The definition of “storage” is quite broad, which could lead to the inclusion of property owners, lessors, licensors, and colocation service providers (collectively, “infrastructure providers”) as data processors since they give data fiduciaries/data processors space and infrastructure support for their servers and equipment at the data centre building. The infrastructure provider, who is not even permitted to monitor, access, or control any personal data held in such servers/equipment, continues to have no control over the servers and equipment (wherein data, platforms, and apps are stored).

Therefore, it is important to add a clarification that states that an entity is not considered to be “processing” personal data if it merely provides space and infrastructure support and does not monitor or access the personal data stored on a server or other piece of equipment owned by a data fiduciary.

Furthermore, it would be excessively burdensome for infrastructure providers to uphold the duties of data processors when they are only giving the space and infrastructure support to data fiduciary/data processor for their servers and equipment in the building.

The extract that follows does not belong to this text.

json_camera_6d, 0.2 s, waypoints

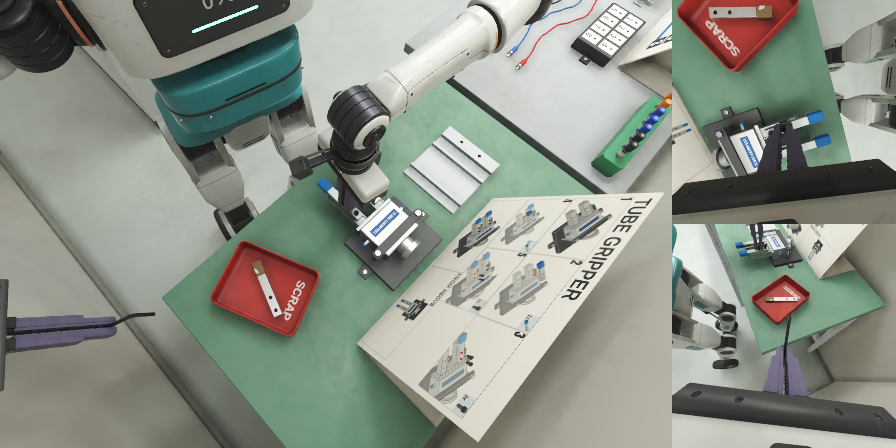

For instance, the requirement that infrastructure providers act as data processors and report any personal data breach events to all data principals and the Data Protection Board of India even though they have no access to or knowledge of the Data Principals and are not involved in any processing of the Personal Data, making it impossible for them to notify the affected Users.

In a digitally connected society, data centres are incredibly important. Data centres are cost-effective storage facilities that provide the highly resilient infrastructure required to guarantee 100 per cent uptime for all critical services required by their clients.

This ensures that the clients’ businesses, operations, and systems—including their equipment and servers—perform effectively, efficiently, and most importantly continuously. Businesses and even government agencies are depending more on the secure surroundings of data centres to store sensitive information.

As a result, eliminating obstacles and uncertainties would boost investor confidence and promote the growth of the data centre industry, which was recently given the infrastructure status in the most recent Union budget 2022–23.

Given the enormous potential that lies ahead, the 2022 Bill must serve as an enabler that not only encourages the development of data centres in India but also as a building component of Digital India for a thriving economy.